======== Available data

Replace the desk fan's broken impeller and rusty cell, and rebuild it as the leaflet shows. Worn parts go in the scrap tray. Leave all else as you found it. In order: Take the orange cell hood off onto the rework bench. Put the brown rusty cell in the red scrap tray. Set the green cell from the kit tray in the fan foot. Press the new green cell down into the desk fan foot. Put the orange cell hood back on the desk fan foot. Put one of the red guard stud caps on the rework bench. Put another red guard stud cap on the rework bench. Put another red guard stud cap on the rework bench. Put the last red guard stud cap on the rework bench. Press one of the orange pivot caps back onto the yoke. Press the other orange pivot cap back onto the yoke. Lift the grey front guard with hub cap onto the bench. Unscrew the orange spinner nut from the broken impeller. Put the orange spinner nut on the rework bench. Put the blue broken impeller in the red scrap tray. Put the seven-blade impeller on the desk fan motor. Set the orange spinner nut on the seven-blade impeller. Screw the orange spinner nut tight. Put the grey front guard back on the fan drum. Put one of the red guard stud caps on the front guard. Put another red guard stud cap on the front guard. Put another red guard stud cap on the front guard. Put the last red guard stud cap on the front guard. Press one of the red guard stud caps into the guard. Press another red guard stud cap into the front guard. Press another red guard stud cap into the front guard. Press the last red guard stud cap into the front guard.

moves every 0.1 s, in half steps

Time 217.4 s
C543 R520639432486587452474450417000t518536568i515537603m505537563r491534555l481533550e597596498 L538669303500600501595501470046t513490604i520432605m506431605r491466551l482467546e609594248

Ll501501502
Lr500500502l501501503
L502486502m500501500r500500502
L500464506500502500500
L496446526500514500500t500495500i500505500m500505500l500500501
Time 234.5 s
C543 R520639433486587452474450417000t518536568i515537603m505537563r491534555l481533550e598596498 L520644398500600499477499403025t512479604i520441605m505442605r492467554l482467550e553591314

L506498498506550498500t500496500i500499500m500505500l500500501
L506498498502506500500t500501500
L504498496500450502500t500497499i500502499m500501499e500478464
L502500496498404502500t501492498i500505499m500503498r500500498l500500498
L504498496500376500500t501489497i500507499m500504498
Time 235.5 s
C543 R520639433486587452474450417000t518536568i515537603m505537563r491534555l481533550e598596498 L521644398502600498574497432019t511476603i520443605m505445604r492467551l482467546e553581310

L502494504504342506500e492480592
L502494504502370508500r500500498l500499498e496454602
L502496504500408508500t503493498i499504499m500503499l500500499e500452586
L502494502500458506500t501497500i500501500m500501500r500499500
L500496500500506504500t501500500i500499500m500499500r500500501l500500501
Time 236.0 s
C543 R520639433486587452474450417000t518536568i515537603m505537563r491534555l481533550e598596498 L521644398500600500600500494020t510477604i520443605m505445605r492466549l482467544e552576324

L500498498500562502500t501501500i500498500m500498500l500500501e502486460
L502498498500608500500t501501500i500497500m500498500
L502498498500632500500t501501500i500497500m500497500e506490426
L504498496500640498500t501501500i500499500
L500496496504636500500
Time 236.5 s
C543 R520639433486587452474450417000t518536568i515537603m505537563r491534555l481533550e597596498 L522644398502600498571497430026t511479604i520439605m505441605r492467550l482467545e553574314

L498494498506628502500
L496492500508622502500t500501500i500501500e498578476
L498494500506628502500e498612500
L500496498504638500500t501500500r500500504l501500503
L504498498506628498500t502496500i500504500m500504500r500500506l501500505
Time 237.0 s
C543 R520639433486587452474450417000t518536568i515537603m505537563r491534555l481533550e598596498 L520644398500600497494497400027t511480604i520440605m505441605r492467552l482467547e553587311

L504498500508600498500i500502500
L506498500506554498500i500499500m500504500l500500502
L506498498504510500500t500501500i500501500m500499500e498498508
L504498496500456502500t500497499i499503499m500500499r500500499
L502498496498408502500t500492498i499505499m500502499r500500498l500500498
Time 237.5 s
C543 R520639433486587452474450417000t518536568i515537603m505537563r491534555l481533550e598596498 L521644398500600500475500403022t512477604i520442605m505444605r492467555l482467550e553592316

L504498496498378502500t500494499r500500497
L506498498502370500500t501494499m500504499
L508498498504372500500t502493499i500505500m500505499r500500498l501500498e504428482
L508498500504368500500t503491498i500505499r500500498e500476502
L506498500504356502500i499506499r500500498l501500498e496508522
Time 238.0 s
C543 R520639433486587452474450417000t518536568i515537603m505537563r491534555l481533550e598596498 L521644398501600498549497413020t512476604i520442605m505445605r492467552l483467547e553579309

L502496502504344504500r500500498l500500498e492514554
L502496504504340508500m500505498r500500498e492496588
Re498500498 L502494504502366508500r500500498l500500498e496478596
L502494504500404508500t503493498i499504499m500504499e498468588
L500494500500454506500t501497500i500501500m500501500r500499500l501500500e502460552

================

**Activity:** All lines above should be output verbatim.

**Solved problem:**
Replace the desk fan's broken impeller and rusty cell, and rebuild it as the leaflet shows. Worn parts go in the scrap tray. Leave all else as you found it. In order: Take the orange cell hood off onto the rework bench. Put the brown rusty cell in the red scrap tray. Set the green cell from the kit tray in the fan foot. Press the new green cell down into the desk fan foot. Put the orange cell hood back on the desk fan foot. Put one of the red guard stud caps on the rework bench. Put another red guard stud cap on the rework bench. Put another red guard stud cap on the rework bench. Put the last red guard stud cap on the rework bench. Press one of the orange pivot caps back onto the yoke. Press the other orange pivot cap back onto the yoke. Lift the grey front guard with hub cap onto the bench. Unscrew the orange spinner nut from the broken impeller. Put the orange spinner nut on the rework bench. Put the blue broken impeller in the red scrap tray. Put the seven-blade impeller on the desk fan motor. Set the orange spinner nut on the seven-blade impeller. Screw the orange spinner nut tight. Put the grey front guard back on the fan drum. Put one of the red guard stud caps on the front guard. Put another red guard stud cap on the front guard. Put another red guard stud cap on the front guard. Put the last red guard stud cap on the front guard. Press one of the red guard stud caps into the guard. Press another red guard stud cap into the front guard. Press another red guard stud cap into the front guard. Press the last red guard stud cap into the front guard.

moves every 0.1 s, in half steps

Time 217.4 s
C543 R520639432486587452474450417000t518536568i515537603m505537563r491534555l481533550e597596498 L538669303500600501595501470046t513490604i520432605m506431605r491466551l482467546e609594248

Ll501501502
Lr500500502l501501503
L502486502m500501500r500500502
L500464506500502500500
L496446526500514500500t500495500i500505500m500505500l500500501
Time 234.5 s
C543 R520639433486587452474450417000t518536568i515537603m505537563r491534555l481533550e598596498 L520644398500600499477499403025t512479604i520441605m505442605r492467554l482467550e553591314

L506498498506550498500t500496500i500499500m500505500l500500501
L506498498502506500500t500501500
L504498496500450502500t500497499i500502499m500501499e500478464
L502500496498404502500t501492498i500505499m500503498r500500498l500500498
L504498496500376500500t501489497i500507499m500504498
Time 235.5 s
C543 R520639433486587452474450417000t518536568i515537603m505537563r491534555l481533550e598596498 L521644398502600498574497432019t511476603i520443605m505445604r492467551l482467546e553581310

L502494504504342506500e492480592
L502494504502370508500r500500498l500499498e496454602
L502496504500408508500t503493498i499504499m500503499l500500499e500452586
L502494502500458506500t501497500i500501500m500501500r500499500
L500496500500506504500t501500500i500499500m500499500r500500501l500500501
Time 236.0 s
C543 R520639433486587452474450417000t518536568i515537603m505537563r491534555l481533550e598596498 L521644398500600500600500494020t510477604i520443605m505445605r492466549l482467544e552576324

L500498498500562502500t501501500i500498500m500498500l500500501e502486460
L502498498500608500500t501501500i500497500m500498500
L502498498500632500500t501501500i500497500m500497500e506490426
L504498496500640498500t501501500i500499500
L500496496504636500500
Time 236.5 s
C543 R520639433486587452474450417000t518536568i515537603m505537563r491534555l481533550e597596498 L522644398502600498571497430026t511479604i520439605m505441605r492467550l482467545e553574314

L498494498506628502500
L496492500508622502500t500501500i500501500e498578476
L498494500506628502500e498612500
L500496498504638500500t501500500r500500504l501500503
L504498498506628498500t502496500i500504500m500504500r500500506l501500505
Time 237.0 s
C543 R520639433486587452474450417000t518536568i515537603m505537563r491534555l481533550e598596498 L520644398500600497494497400027t511480604i520440605m505441605r492467552l482467547e553587311

L504498500508600498500i500502500
L506498500506554498500i500499500m500504500l500500502
L506498498504510500500t500501500i500501500m500499500e498498508
L504498496500456502500t500497499i499503499m500500499r500500499
L502498496498408502500t500492498i499505499m500502499r500500498l500500498
Time 237.5 s
C543 R520639433486587452474450417000t518536568i515537603m505537563r491534555l481533550e598596498 L521644398500600500475500403022t512477604i520442605m505444605r492467555l482467550e553592316

L504498496498378502500t500494499r500500497
L506498498502370500500t501494499m500504499
L508498498504372500500t502493499i500505500m500505499r500500498l501500498e504428482
L508498500504368500500t503491498i500505499r500500498e500476502
L506498500504356502500i499506499r500500498l501500498e496508522
Time 238.0 s
C543 R520639433486587452474450417000t518536568i515537603m505537563r491534555l481533550e598596498 L521644398501600498549497413020t512476604i520442605m505445605r492467552l483467547e553579309

L502496502504344504500r500500498l500500498e492514554
L502496504504340508500m500505498r500500498e492496588
Re498500498 L502494504502366508500r500500498l500500498e496478596
L502494504500404508500t503493498i499504499m500504499e498468588
L500494500500454506500t501497500i500501500m500501500r500499500l501500500e502460552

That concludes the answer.